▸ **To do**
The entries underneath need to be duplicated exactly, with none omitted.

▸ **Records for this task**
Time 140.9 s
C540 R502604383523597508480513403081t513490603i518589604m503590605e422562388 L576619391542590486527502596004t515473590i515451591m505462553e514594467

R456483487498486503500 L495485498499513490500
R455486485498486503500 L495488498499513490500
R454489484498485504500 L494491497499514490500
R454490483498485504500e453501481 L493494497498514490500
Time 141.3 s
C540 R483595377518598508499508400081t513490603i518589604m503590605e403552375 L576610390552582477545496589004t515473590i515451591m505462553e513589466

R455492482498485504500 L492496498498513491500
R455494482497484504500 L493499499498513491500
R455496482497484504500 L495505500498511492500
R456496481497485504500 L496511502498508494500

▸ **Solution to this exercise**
Time 140.9 s
C540 R502604383523597508480513403081t513490603i518589604m503590605e422562388 L576619391542590486527502596004t515473590i515451591m505462553e514594467

R456483487498486503500 L495485498499513490500
R455486485498486503500 L495488498499513490500
R454489484498485504500 L494491497499514490500
R454490483498485504500e453501481 L493494497498514490500
Time 141.3 s
C540 R483595377518598508499508400081t513490603i518589604m503590605e403552375 L576610390552582477545496589004t515473590i515451591m505462553e513589466

R455492482498485504500 L492496498498513491500
R455494482497484504500 L493499499498513491500
R455496482497484504500 L495505500498511492500
R456496481497485504500 L496511502498508494500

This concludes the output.